National dwelling values have increased for the sixth consecutive month, with every capital city recording growth as the housing market continues to strengthen.

According to CoreLogic’s latest Home Value Index, national dwelling values rose by 0.6 per cent in July, maintaining the same growth rate seen in the previous two months.

The positive trend has been supported by persistently low inventory levels, with national listings tracking approximately 19 per cent below the previous five-year average for this time of year.

Darwin led the capital cities with a solid 2.2 per cent rise in July, followed by Perth at 0.9 per cent. 

Brisbane and Adelaide both recorded 0.7 per cent growth, while Sydney saw a 0.6 per cent increase. 

Melbourne, Canberra, and Hobart experienced more modest gains at 0.4 per cent, 0.5 per cent, and 0.1 per cent respectively.

CoreLogic Research Director, Tim Lawless, said the housing market has found a balance between opposing forces.

“At the national level, the pace of growth in housing values is no longer accelerating,” Mr Lawless said. 

“Rather, we have seen growth rates holding a little above half a percent from month to month since May as the opposing influence of low supply, falling interest rates and rising confidence run up against affordability constraints and lingering uncertainty.”

The quarterly growth rate has shown a clear upswing, with national values rising 1.8 per cent over the three months ending July – the strongest outcome since June last year.

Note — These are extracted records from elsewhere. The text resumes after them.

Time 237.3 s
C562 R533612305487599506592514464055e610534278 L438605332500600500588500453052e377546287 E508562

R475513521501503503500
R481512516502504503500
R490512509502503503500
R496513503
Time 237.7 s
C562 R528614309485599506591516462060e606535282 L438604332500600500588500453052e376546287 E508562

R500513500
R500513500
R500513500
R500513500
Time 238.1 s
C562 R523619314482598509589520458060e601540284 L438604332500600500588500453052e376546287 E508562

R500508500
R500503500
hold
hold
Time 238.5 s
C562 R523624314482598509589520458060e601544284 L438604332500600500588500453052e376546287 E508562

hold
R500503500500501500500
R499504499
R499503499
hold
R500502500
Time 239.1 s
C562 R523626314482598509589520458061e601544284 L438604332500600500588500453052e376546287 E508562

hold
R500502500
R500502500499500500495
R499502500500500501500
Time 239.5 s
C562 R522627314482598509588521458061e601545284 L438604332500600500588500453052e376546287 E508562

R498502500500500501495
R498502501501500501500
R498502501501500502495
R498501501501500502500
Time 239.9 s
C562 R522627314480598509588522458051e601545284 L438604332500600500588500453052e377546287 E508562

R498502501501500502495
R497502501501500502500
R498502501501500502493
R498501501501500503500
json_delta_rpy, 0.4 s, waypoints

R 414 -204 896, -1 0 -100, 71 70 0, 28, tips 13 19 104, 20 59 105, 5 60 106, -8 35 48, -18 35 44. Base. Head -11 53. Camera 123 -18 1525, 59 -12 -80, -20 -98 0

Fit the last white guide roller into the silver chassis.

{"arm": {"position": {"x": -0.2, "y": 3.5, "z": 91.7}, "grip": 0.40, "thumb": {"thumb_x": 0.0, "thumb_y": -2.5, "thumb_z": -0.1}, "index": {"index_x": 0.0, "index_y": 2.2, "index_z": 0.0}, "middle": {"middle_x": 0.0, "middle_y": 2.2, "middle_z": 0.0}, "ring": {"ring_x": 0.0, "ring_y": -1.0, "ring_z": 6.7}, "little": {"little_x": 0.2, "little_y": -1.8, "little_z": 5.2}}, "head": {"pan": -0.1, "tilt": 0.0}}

House values are once again outpacing the unit sector, with national house values rising 1.9 per cent over the past three months compared to 1.4 per cent for units. 

This has pushed the difference between the national median house and unit value to a record high of 32.3 per cent, or approximately $223,000.

Mr Lawless said this trend seems counterintuitive given affordability constraints and limited multi-unit housing supply.

“Clearly, demand preferences are still weighted towards detached housing options despite the substantially lower price points available across the unit sector,” he said.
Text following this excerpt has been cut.